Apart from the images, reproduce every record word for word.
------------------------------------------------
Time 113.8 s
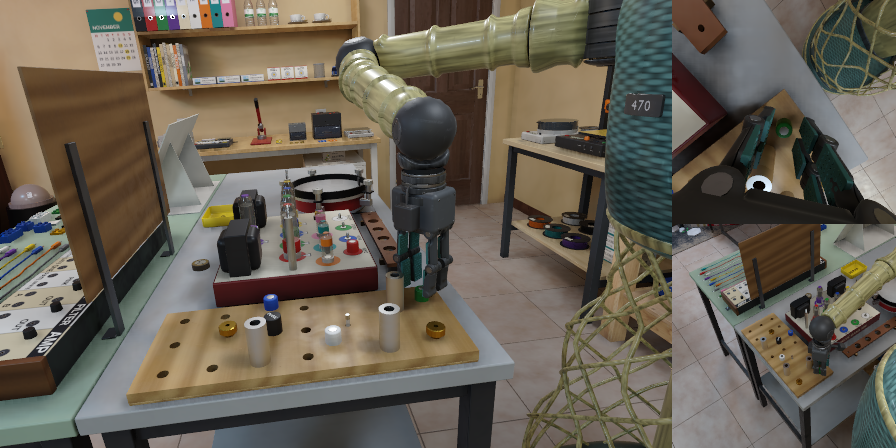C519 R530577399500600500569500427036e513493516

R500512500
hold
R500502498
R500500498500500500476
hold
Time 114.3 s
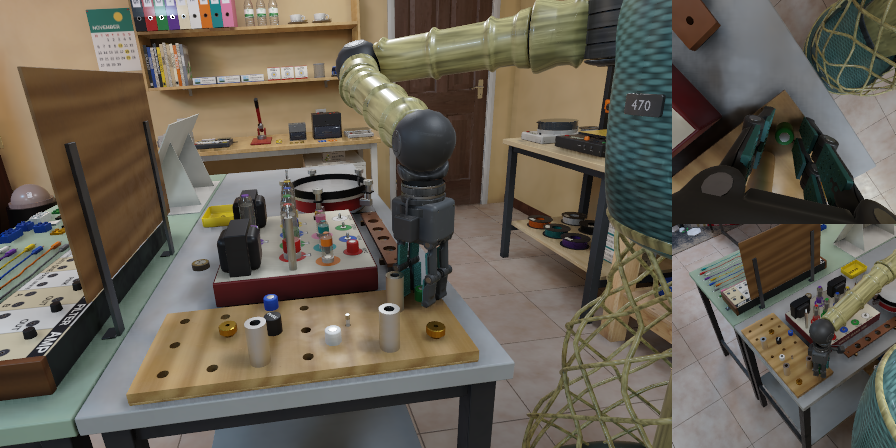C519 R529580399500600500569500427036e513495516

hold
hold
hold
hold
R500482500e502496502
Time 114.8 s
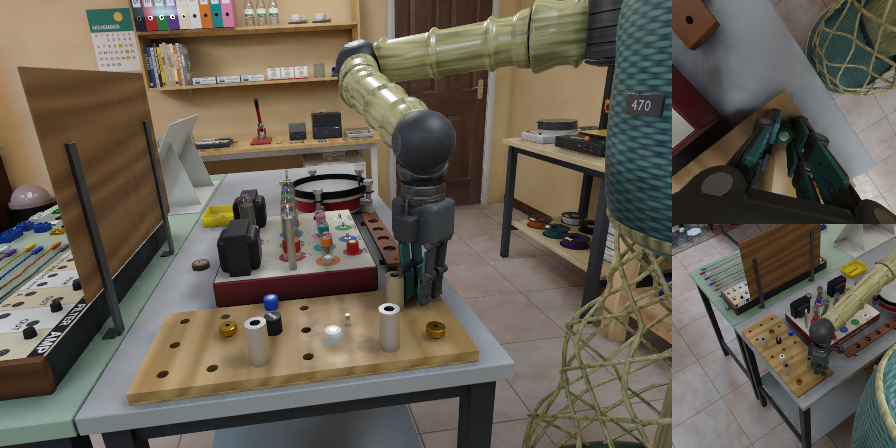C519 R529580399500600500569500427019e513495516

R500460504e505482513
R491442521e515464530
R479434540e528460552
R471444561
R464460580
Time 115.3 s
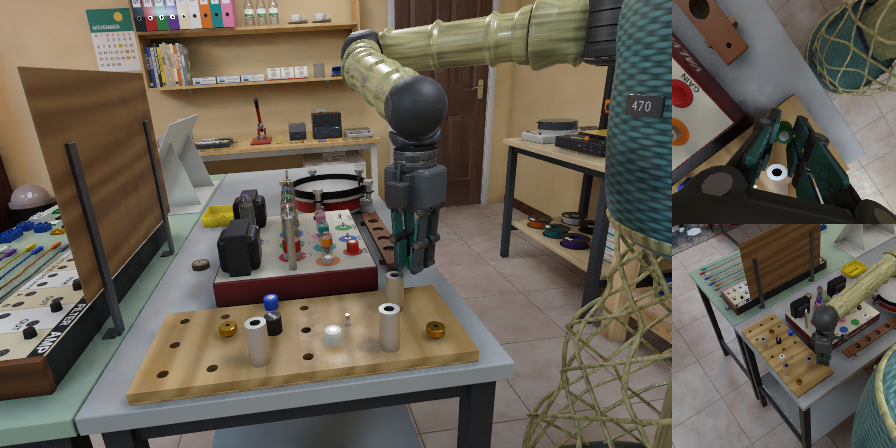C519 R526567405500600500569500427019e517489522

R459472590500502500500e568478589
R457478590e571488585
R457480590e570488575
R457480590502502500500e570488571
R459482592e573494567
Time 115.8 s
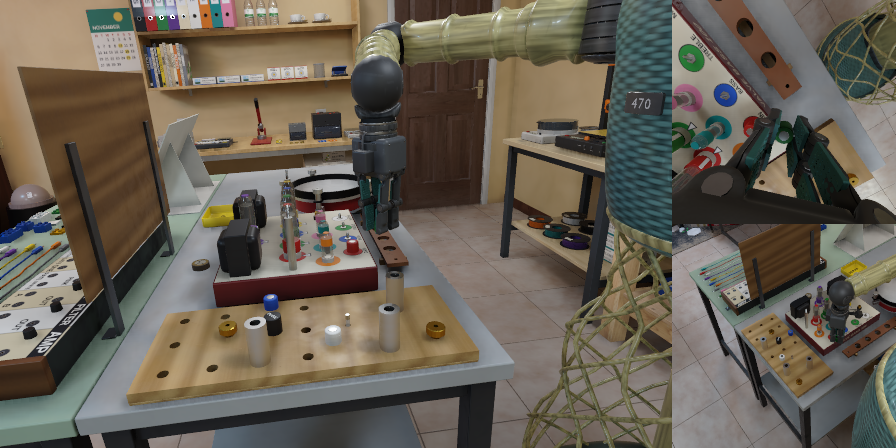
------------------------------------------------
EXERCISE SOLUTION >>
Time 113.8 s
C519 R530577399500600500569500427036e513493516

R500512500
hold
R500502498
R500500498500500500476
hold
Time 114.3 s
C519 R529580399500600500569500427036e513495516

hold
hold
hold
hold
R500482500e502496502
Time 114.8 s
C519 R529580399500600500569500427019e513495516

R500460504e505482513
R491442521e515464530
R479434540e528460552
R471444561
R464460580
Time 115.3 s
C519 R526567405500600500569500427019e517489522

R459472590500502500500e568478589
R457478590e571488585
R457480590e570488575
R457480590502502500500e570488571
R459482592e573494567
Time 115.8 s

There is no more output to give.